The fifth session by Hassler and Blair was about Open Educational Resources. The project, funded by JISC, acknowledged three freedoms: legal, technical and educational. It is a project that boasted a website with educational resources, free to use, keywords and with pdf creator. Although nicely implemented, to me, it seemed to be a bit ‘yet another portal’. The individual elements weren’t that novel either, with for example a book creator also in the Activemath project. The most interesting thing was the fact that the materials were aimed at ‘interactive teaching’.

The sixth and last session was a presentation by Kislenko from Estiona. She described how in Estonia a new curriculum was implemented for educating teachers in mathematics and natural sciences. It was an interesting story, although I was wondering how ‘new’ it was, as the title had the term ‘innovative’ in it.

Together with some networking these sessions made up an interesting and useful day in Cambridge.
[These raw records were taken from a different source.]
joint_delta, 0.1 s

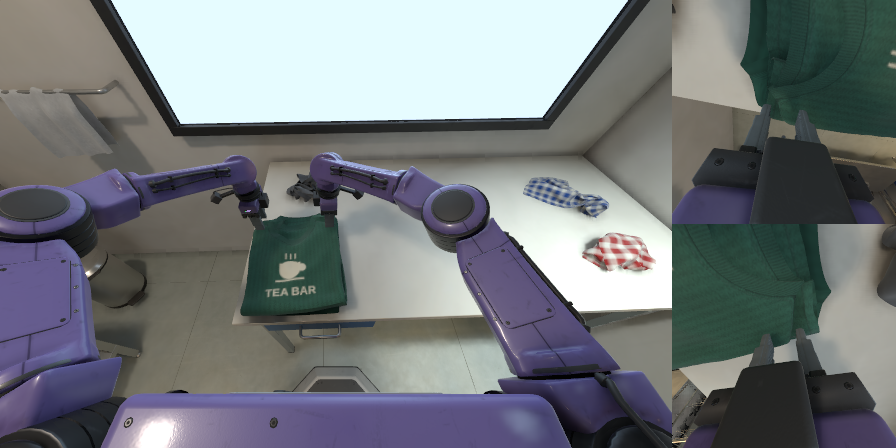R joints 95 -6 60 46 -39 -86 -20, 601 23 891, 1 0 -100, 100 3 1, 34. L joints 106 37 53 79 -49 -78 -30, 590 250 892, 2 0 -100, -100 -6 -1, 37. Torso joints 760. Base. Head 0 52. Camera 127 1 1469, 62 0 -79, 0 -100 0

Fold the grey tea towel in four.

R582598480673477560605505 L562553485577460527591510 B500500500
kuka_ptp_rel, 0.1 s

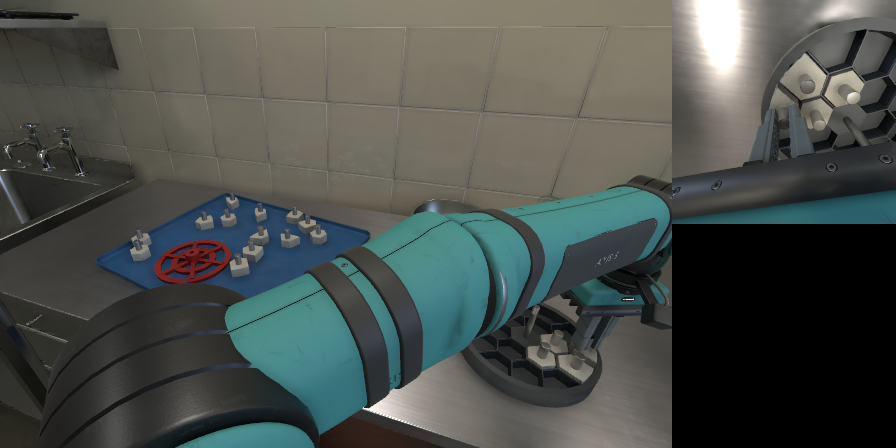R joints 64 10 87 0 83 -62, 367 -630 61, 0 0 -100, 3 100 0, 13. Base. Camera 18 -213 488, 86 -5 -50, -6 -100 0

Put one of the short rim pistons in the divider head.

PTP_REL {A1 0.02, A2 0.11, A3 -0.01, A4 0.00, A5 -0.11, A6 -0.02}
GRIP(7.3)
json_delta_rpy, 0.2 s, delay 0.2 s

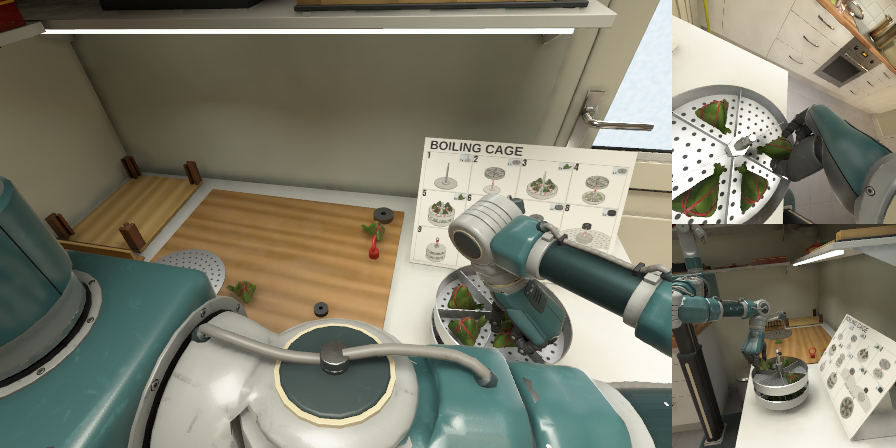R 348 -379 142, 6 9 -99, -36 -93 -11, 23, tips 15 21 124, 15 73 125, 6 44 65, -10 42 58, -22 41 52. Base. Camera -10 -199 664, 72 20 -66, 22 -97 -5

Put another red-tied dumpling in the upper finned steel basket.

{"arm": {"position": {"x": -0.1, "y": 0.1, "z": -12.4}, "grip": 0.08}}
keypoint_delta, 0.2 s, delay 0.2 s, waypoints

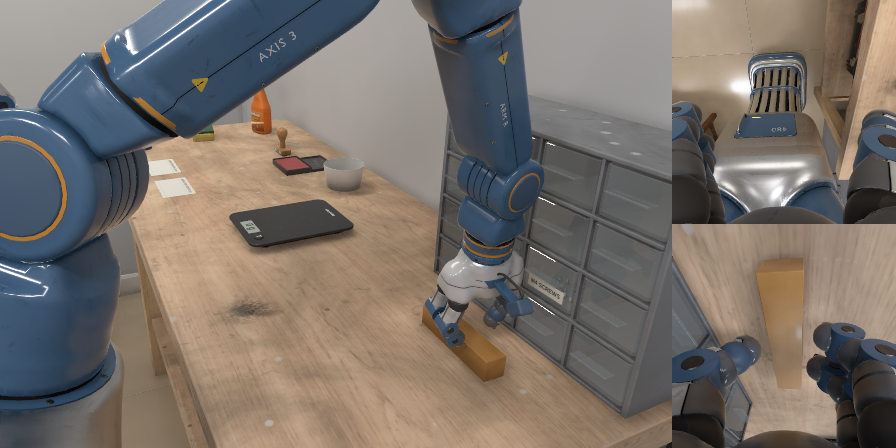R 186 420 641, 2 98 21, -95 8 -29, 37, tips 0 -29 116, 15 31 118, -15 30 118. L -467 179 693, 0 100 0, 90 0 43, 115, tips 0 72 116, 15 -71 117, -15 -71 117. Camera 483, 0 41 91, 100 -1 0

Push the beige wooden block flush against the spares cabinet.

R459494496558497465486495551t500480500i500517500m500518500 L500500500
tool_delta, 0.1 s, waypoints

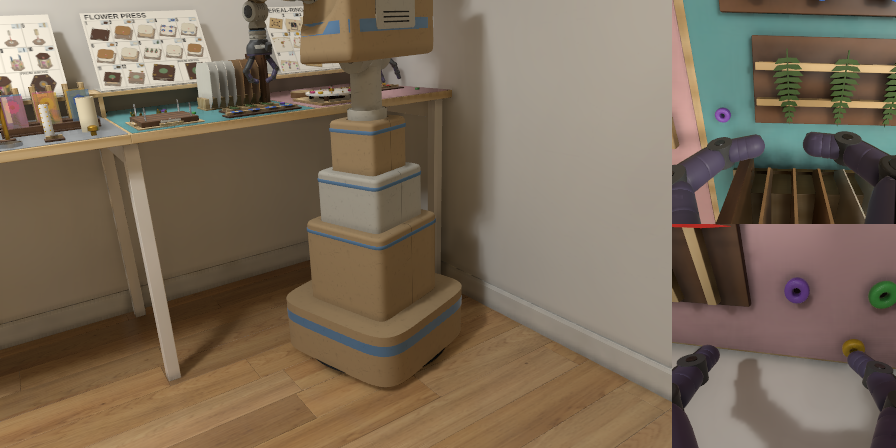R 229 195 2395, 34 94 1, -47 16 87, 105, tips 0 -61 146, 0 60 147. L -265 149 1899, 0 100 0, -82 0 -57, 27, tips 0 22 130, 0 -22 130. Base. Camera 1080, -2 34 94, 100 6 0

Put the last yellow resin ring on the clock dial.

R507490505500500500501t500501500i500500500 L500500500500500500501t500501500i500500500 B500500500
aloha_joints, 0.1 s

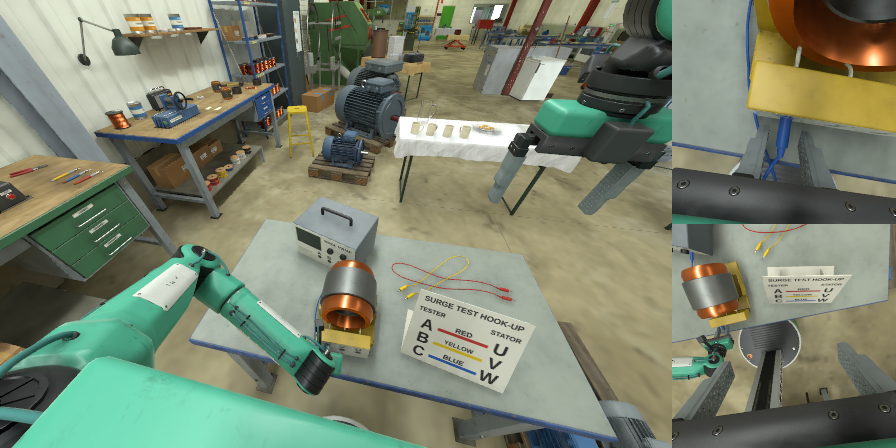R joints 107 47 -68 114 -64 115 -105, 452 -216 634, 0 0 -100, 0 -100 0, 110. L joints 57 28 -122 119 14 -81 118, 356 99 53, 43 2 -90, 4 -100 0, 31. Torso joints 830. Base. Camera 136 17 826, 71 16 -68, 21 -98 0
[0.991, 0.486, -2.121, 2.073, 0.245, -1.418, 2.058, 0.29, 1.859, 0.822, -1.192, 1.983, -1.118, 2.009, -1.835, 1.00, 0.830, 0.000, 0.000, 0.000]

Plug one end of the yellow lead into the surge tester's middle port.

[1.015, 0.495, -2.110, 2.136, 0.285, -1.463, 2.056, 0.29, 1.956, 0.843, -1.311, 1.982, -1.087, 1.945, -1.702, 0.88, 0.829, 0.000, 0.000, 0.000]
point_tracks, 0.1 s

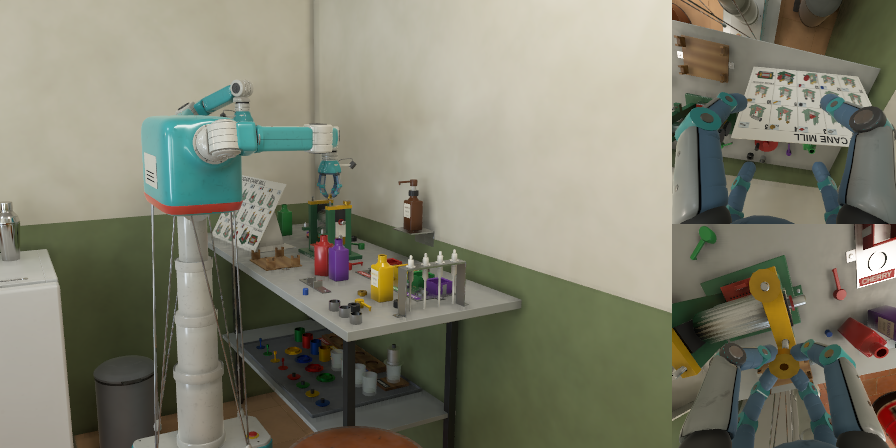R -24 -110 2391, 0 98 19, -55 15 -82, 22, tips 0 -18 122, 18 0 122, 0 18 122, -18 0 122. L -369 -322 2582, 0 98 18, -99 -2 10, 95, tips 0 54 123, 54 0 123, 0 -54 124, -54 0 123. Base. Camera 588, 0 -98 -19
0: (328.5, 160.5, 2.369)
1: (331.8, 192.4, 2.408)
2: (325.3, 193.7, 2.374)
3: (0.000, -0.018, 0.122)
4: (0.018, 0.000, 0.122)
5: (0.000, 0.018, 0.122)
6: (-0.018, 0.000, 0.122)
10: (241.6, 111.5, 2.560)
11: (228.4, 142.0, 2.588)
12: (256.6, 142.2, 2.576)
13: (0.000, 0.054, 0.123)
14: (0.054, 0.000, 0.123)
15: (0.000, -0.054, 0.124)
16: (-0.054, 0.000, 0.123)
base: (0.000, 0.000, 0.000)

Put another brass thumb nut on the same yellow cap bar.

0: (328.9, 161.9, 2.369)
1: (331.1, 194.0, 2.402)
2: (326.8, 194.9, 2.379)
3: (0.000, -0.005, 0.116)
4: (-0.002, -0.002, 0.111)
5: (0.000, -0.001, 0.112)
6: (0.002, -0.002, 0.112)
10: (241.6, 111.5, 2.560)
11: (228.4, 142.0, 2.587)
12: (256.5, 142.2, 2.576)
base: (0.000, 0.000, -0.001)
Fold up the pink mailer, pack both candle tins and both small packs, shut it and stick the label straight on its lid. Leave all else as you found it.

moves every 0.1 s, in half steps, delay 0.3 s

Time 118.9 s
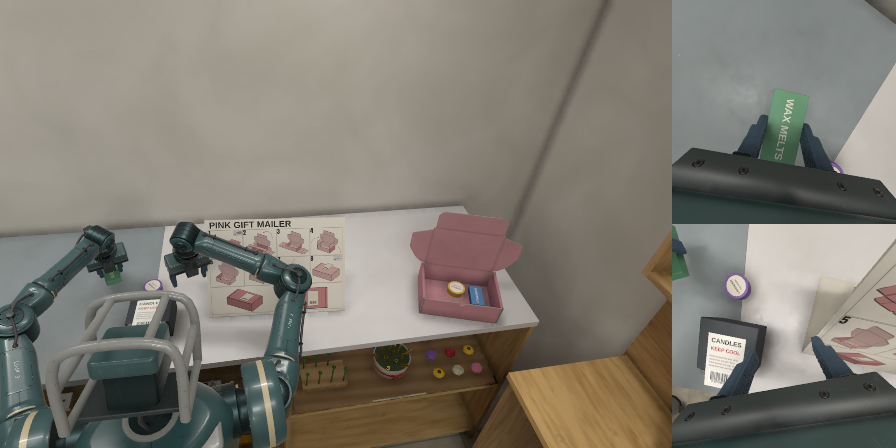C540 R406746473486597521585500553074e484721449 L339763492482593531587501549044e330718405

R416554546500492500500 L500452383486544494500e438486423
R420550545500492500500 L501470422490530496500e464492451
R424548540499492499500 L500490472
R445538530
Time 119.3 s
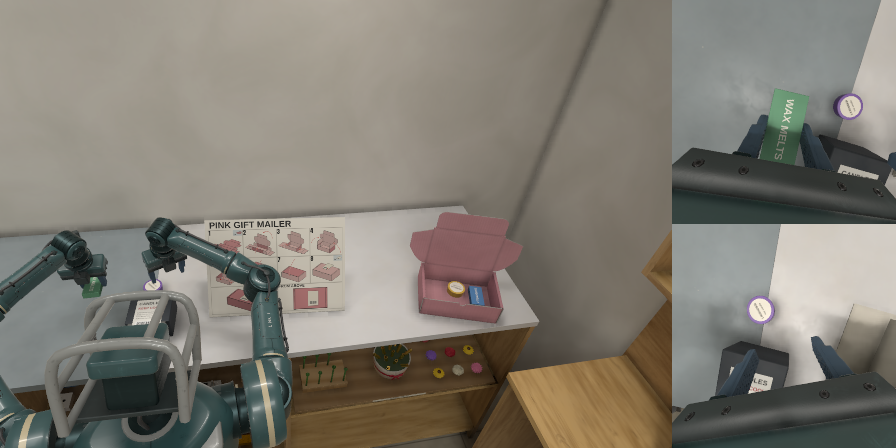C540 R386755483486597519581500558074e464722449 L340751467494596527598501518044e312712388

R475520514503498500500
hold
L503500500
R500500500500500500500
ICT Math Education MathEd Research Tools

BSRLM conference part 2 Alnuset

The third session I attended was more a discussion and critique session, led by Monaghan and Mason, on the topic of ‘cultural affordances’. The basis was the work of Chiappini, who -in the ReMath project- used the software program Alnuset (see here to download it) to look at (its) affordances. Monaghan described the work (a paper on the topic, there will be a publication in 2013, was available) and then asked some questions. Chiappini distinguishes three layers of affordances: perceived, ergonomic and cultural. Engestroms cycle of expansive learning is used, as I understood it, to use activities as drivers for transformation of ergonomic affordances into cultural affordances. Monaghan then asked some critical questions, under which whether the theory of Engestrom really was necessary, wouldn’t for example Radfords work on gestures be more appropriate? Another comment pondered whether the steps for expansive learning were prescriptive or descriptive. I think the former: as the author has made the software with certain design elements in mind it is pretty obvious that they have a preconceived notion of how student learning should take place.  It was pretty hard to discuss these more philosophical issues in detail. I’m not really sure if I even understand the work. Although this could be solely because I haven’t read enough about it, I also feel a bit as if ‘difficult words’ are used to state the obvious. I could only describe what I was thinking off. The article that I took home afterwards gave some more pointers. To get a grasp of this I downloaded the software, that reminded me a bit of the Freudenthal Institute’s ‘Geometrische algebra’ applets, and tried out the software. I liked the idea behind the software. In this example I’ve made three expressions, and I can manipulate x. The other two expressions change with x. Some comments:

  1. I like the way expressions are made and the look and feel, as well as the way dragging changes the expression. Also ‘dividing by zero’ causes expressions to disappear. However, why does x=0 disappear as well when I drag x to 0? (see figure)
  2. I don’t see how the drawback of every tool that allows ‘dragging’, namely just pointless dragging, in this case just to line up the different expressions, is solved. Maybe this isn’t the main goal of the software.
  3. I think that the number line should be used in conjunction with tables and graphs, thus forming a triad expression-table-graphs. The addition of things like an algebraic manipulator and a Cartesian plane seems to indicate that the authors also like more than one representation.
  4. It has far too limited scope for algebra. The 30 day trial is handy here, as in my opinion the software doesn’t do enough to warrant the price.